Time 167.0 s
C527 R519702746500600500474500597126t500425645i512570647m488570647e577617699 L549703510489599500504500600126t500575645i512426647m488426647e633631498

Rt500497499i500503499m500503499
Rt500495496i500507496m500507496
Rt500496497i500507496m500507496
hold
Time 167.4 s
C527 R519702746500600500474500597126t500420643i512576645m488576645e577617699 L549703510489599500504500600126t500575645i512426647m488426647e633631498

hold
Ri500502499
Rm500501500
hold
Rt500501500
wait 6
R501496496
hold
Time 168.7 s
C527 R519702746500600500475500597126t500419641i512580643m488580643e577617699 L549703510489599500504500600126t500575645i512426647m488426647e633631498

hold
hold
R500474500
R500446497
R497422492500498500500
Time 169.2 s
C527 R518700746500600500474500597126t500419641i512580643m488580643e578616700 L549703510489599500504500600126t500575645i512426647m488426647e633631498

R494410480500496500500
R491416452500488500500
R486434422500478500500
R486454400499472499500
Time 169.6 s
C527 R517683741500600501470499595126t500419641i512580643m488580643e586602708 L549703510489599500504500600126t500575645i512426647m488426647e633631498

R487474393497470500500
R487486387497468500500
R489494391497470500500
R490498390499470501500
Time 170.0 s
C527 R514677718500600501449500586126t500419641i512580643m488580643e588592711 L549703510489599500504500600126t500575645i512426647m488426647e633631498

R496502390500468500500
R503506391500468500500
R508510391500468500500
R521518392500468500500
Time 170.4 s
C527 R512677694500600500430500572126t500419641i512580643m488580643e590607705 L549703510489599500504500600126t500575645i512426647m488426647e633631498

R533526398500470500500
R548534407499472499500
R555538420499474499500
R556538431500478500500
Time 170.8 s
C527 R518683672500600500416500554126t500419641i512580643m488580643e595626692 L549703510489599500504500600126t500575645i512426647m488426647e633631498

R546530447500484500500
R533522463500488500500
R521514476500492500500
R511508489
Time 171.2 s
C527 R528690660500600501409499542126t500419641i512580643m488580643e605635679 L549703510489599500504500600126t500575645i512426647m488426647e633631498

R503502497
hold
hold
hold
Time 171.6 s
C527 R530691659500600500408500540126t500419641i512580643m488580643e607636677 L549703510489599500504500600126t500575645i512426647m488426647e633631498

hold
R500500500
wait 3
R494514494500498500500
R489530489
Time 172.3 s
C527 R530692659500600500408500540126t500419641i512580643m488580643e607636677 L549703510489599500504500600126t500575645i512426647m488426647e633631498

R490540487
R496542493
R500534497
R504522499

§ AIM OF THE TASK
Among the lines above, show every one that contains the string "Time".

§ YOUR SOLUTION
Time 167.0 s
Time 167.4 s
Time 168.7 s
Time 169.2 s
Time 169.6 s
Time 170.0 s
Time 170.4 s
Time 170.8 s
Time 171.2 s
Time 171.6 s
Time 172.3 s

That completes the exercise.